Tent manager Robert Allen has done all that and more, including posting prominent signs with the age restriction, no smoking signs, and cones near every stake used to hold up the tent; however, after all of this, he still hasn't been visited by an inspector.

"What was frustrating for us is that we went through the hard work, we got the attorneys on board, made the calls to the state to make sure we complied, and then you know, competitors and other people didn't do that same," Allen said.

According to Miller, some of those competitors have been shut down. Law enforcement had to get involved, their merchandise was confiscated, and litigation is currently underway.

"There are people that have bootleg tents and sights set up, we can monitor that as best we can through our complaint department," Miller said.

Allen feels like the state just took on too much too soon.

"I think that it was very overwhelming for the state to be able to monitor so many," Allen said. "So that left us with a big question mark, should we have followed all the rules? And the answer at the end of the day is yes."

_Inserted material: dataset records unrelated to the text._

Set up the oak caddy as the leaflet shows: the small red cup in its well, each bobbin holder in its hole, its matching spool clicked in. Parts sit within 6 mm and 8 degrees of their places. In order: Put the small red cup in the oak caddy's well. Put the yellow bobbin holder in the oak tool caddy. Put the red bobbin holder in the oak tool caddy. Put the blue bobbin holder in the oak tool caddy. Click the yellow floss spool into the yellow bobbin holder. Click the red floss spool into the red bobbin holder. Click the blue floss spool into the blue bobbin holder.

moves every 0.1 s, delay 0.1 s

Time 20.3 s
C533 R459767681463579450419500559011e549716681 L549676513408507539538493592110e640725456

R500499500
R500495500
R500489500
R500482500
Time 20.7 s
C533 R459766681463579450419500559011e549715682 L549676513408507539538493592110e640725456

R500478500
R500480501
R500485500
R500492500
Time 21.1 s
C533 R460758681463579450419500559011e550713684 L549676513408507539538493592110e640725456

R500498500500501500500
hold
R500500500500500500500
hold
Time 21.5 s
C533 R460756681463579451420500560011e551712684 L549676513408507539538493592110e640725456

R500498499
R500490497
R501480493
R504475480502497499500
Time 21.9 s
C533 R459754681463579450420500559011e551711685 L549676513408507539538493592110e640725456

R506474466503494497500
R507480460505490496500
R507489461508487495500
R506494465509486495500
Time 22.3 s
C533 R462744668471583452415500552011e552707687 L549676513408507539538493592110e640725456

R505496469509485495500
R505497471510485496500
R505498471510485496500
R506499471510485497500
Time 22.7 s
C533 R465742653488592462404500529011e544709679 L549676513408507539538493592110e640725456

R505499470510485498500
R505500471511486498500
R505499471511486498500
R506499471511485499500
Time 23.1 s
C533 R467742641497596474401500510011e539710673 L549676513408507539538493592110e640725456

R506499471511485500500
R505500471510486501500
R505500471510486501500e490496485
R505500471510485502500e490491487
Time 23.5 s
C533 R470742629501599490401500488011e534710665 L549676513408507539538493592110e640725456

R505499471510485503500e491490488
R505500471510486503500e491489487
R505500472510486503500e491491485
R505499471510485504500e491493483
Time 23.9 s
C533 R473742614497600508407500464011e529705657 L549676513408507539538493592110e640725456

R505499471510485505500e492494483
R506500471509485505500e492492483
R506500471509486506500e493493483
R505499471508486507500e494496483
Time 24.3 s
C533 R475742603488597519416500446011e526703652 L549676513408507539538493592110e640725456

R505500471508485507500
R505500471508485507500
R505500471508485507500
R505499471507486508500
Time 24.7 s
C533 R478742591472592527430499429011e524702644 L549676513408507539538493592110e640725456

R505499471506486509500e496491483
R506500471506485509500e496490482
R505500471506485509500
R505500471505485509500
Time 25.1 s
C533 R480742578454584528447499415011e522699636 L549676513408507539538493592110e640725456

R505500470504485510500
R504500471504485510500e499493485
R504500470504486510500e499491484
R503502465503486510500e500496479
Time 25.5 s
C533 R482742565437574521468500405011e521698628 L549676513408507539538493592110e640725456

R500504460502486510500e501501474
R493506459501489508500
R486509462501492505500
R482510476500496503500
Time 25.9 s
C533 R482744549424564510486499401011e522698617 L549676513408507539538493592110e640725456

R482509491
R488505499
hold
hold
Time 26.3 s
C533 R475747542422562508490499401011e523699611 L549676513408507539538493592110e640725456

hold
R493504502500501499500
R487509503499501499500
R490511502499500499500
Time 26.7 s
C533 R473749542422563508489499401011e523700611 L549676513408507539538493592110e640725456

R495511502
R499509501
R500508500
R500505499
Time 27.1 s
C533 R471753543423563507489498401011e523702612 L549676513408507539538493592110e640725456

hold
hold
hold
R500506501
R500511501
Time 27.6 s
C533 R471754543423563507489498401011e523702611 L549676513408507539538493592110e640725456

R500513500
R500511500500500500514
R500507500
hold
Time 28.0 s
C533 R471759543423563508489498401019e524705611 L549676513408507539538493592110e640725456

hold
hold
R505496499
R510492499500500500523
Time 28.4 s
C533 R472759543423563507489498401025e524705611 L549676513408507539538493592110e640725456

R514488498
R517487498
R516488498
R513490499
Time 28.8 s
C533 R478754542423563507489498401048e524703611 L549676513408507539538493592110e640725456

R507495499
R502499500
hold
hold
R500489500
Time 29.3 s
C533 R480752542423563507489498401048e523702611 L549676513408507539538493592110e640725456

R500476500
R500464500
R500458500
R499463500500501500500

Allen oversees multiple tents around the state. Inspectors did make it to one of his in Jackson, and he said they told him it's the best they've seen. He said he's concerned about the inconsistencies with the system.

"As soon as we're all on board together, the cities, the states, and even us who have tents, I think that we'll be able to interpret the rules together, have one understanding, and then it can be safe for not only our community, but for communities that these tents are going in," Allen said.

Miller said they hope to learn from this experience and create a more timely schedule next year.

For now, Miller recommends customers check to see if a vendor is registered with the state before making any purchases.